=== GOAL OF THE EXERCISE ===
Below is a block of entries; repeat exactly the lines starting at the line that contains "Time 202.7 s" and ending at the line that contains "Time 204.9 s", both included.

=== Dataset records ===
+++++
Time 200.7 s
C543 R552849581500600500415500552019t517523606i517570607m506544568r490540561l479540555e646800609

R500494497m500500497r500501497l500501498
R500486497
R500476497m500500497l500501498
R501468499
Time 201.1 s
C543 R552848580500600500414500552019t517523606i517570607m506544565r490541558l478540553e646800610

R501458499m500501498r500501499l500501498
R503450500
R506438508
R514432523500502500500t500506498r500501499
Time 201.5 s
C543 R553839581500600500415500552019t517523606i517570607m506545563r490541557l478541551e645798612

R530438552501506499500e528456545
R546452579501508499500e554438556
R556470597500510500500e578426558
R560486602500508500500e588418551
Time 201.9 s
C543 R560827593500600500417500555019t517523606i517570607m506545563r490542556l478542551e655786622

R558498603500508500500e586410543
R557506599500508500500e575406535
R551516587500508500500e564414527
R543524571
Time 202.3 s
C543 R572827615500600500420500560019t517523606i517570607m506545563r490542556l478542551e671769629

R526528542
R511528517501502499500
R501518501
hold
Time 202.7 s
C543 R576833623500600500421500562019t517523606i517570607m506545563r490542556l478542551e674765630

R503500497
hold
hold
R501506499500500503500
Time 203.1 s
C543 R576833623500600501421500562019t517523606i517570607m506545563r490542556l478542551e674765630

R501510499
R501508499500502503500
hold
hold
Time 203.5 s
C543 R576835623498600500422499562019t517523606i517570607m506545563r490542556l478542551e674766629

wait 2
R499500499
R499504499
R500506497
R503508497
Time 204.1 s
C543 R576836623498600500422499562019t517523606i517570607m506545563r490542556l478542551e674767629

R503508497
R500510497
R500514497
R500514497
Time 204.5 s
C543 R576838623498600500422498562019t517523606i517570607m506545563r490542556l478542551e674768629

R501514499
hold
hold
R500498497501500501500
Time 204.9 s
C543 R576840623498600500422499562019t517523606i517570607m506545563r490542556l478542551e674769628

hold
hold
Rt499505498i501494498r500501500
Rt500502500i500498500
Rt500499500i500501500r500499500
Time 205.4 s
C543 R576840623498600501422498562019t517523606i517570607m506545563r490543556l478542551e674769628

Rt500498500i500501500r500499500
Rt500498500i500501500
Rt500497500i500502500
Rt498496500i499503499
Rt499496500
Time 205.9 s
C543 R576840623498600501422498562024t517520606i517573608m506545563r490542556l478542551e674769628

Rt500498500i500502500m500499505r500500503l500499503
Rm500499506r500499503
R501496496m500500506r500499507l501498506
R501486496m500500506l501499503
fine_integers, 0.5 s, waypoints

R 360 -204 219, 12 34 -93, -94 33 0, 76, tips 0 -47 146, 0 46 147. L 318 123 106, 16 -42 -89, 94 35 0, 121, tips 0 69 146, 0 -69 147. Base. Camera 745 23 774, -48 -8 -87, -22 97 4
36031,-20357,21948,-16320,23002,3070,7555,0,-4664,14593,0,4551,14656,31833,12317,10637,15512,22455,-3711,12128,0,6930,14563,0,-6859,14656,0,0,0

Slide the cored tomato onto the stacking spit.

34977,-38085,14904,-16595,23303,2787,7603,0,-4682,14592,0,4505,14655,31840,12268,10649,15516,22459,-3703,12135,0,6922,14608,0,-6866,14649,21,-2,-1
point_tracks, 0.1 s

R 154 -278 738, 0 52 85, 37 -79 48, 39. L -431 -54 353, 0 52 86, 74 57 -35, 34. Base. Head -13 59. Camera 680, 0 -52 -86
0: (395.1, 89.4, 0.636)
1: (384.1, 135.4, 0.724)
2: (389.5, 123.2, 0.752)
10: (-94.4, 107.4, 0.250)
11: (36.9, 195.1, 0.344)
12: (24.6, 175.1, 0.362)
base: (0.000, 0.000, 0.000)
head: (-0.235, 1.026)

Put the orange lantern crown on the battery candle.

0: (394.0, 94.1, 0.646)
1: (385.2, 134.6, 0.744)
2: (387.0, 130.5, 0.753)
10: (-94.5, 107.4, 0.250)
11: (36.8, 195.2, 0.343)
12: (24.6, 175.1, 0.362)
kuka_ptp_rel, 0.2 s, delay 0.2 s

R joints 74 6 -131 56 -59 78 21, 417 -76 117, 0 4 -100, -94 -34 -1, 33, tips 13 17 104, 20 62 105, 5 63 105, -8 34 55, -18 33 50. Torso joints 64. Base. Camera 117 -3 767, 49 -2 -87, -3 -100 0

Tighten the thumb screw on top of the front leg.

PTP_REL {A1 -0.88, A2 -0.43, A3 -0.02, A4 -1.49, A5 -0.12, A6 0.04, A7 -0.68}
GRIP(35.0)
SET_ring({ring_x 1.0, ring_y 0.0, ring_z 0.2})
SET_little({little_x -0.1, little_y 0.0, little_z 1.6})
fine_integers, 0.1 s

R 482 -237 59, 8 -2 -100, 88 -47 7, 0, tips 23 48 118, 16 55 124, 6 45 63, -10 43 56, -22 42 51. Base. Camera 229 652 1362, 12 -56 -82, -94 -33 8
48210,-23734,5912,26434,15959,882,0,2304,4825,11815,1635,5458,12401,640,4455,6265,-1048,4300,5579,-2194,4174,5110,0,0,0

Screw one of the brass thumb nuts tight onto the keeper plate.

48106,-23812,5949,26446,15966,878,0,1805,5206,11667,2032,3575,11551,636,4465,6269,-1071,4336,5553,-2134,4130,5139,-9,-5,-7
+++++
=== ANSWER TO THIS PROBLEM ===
Time 202.7 s
C543 R576833623500600500421500562019t517523606i517570607m506545563r490542556l478542551e674765630

R503500497
hold
hold
R501506499500500503500
Time 203.1 s
C543 R576833623500600501421500562019t517523606i517570607m506545563r490542556l478542551e674765630

R501510499
R501508499500502503500
hold
hold
Time 203.5 s
C543 R576835623498600500422499562019t517523606i517570607m506545563r490542556l478542551e674766629

wait 2
R499500499
R499504499
R500506497
R503508497
Time 204.1 s
C543 R576836623498600500422499562019t517523606i517570607m506545563r490542556l478542551e674767629

R503508497
R500510497
R500514497
R500514497
Time 204.5 s
C543 R576838623498600500422498562019t517523606i517570607m506545563r490542556l478542551e674768629

R501514499
hold
hold
R500498497501500501500
Time 204.9 s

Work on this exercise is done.